La relación amorosa en el matrimonio tiene una especial “densidad” que todavía no terminaba de captarse en el periodo anterior del noviazgo. No en vano la fuerza del Sacramento ha entrado en esta nueva realidad, impregnándolo todo con una Luz nueva.  Por ello, el amor matrimonial tiene una mirada nueva, renacida.  Sabe de la libertad humana y del pecado, pero también sabe del Plan de Dios para ese matrimonio –la ayuda recíproca, la exclusividad, la permanencia,  la fecundidad y la santidad-.

Este amor conyugal hace realidad nuestra vocación al amor, al hecho de que cada persona se salva en el don de sí. Aprende a mirar al otro reconociendo en él a alguien de la misma estirpe de Dios (¡). Este buen amor profundiza y descubre poco a poco el misterio de ser diferentes, iguales en dignidad, complementarios y recíprocos (“qué bueno que tú existas”; Pieper). Esa complementariedad física y psíquica, esa armonía conyugal, propias de la naturaleza humana, cobran una mayor fuerza a impulsos de la Revelación y del Sacramento que lo envuelve e ilumina todo cálida y tiernamente.

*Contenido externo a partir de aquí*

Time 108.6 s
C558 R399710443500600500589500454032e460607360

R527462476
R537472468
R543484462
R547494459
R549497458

La vida matrimonial,  a través del tiempo, de la contemplación y oración conjunta, va haciendo realidad ese acto de la voluntad por excelencia que es el amor, ajeno a vaivenes, pasiones,  y  vagos sentimentalismos. Se va cubriendo de interioridad, aprendiendo a mirar al otro, no para su uso y disfrute, sino para su servicio y mejora. Aquellos afectos sensibles más propios del periodo del noviazgo van siendo sustituidos por el entendimiento racional y la voluntad libre -“quiero quererte”-.  Se va degustando lentamente el descubrimiento de que la fuente de todo amor es el Amor mismo.

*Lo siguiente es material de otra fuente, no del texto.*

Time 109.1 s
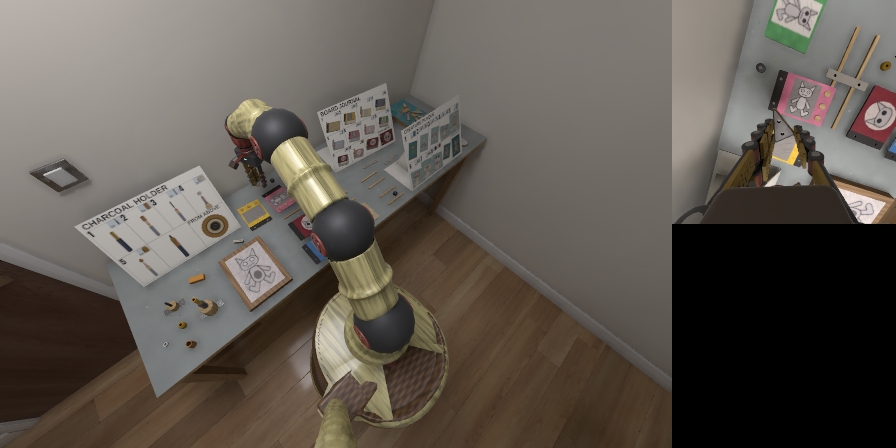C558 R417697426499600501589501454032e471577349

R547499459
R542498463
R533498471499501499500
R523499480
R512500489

Con la mirada fija en Jesucristo, el matrimonio descubre de nuevo la belleza revelada de la familia y se apoya en el Amor de Dios, esa fuente de la que derivan todas las formas de amor humano, salvando a los cónyuges del riesgo de considerar el amor desde la perspectiva utilitarista y emotiva. Los esposos van descubriendo que por sí solos no pueden, que sólo Dios vence la corrupción, el tiempo y la muerte.

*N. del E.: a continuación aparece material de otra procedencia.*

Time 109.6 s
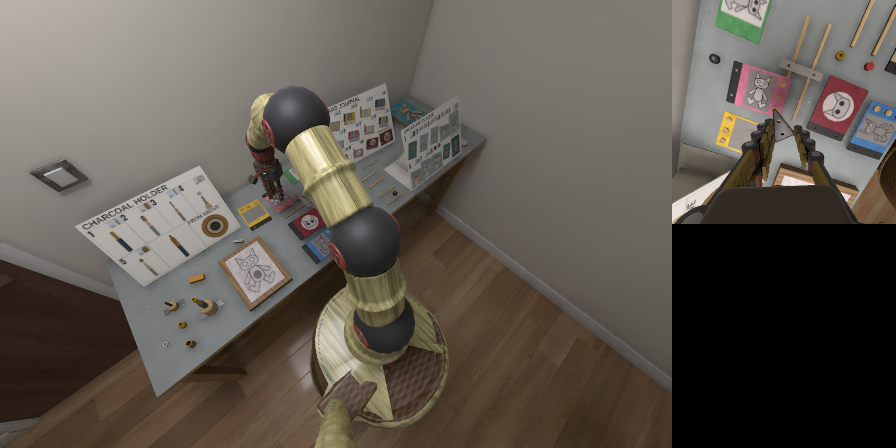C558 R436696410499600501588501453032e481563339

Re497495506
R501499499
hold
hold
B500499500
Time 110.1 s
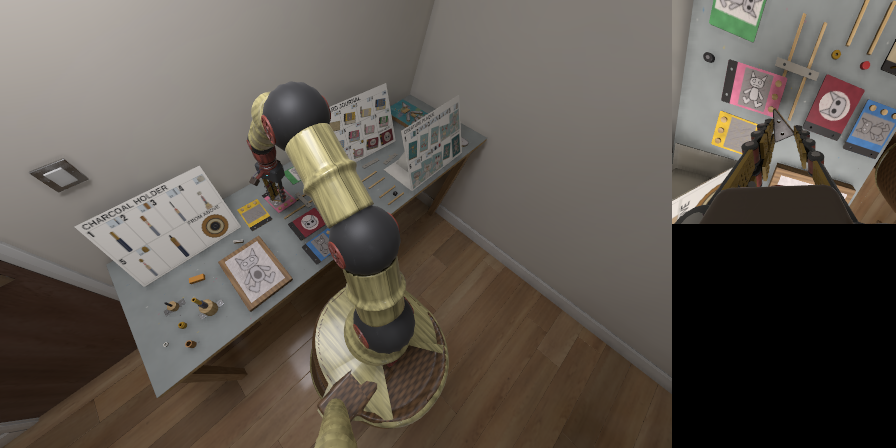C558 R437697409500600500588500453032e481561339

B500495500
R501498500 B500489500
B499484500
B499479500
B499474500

Y aún hay más, prepárese por favor. El amor matrimonial se derrama como una fuente de mejora personal y conyugal. El amor del otro, fiel con el paso del tiempo y a pesar de la pérdida de nuestras cualidades, va haciendo que nos sintamos valiosos. También el amor del Otro, fiel a pesar de nuestra miseria, va haciendo que  nos sintamos insustituibles. Todo este amor-don inmerecido es el motor para hacernos dignos del otro –y del Otro-, y perfeccionarnos día a día. Cada cónyuge se va sintiendo amado como un regalo, por sí mismo, y va entrando en el misterio del amor fiel. Por lo tanto, el Sacramento del matrimonio introduce a los esposos en la tarea de la entrega total, esa decisión consciente y  libre que lleva en su seno el deseo de madurez, virtudes y santidad. El uno quiere dar al otro –y al Otro- “su mejor versión”, a la par que se busca para el otro el bien y la verdad, el Bien y la Verdad. Este amor es como una réplica de la creación de Dios, una continuación o perfeccionamiento de la obra creada –Su obra en nuestro matrimonio-.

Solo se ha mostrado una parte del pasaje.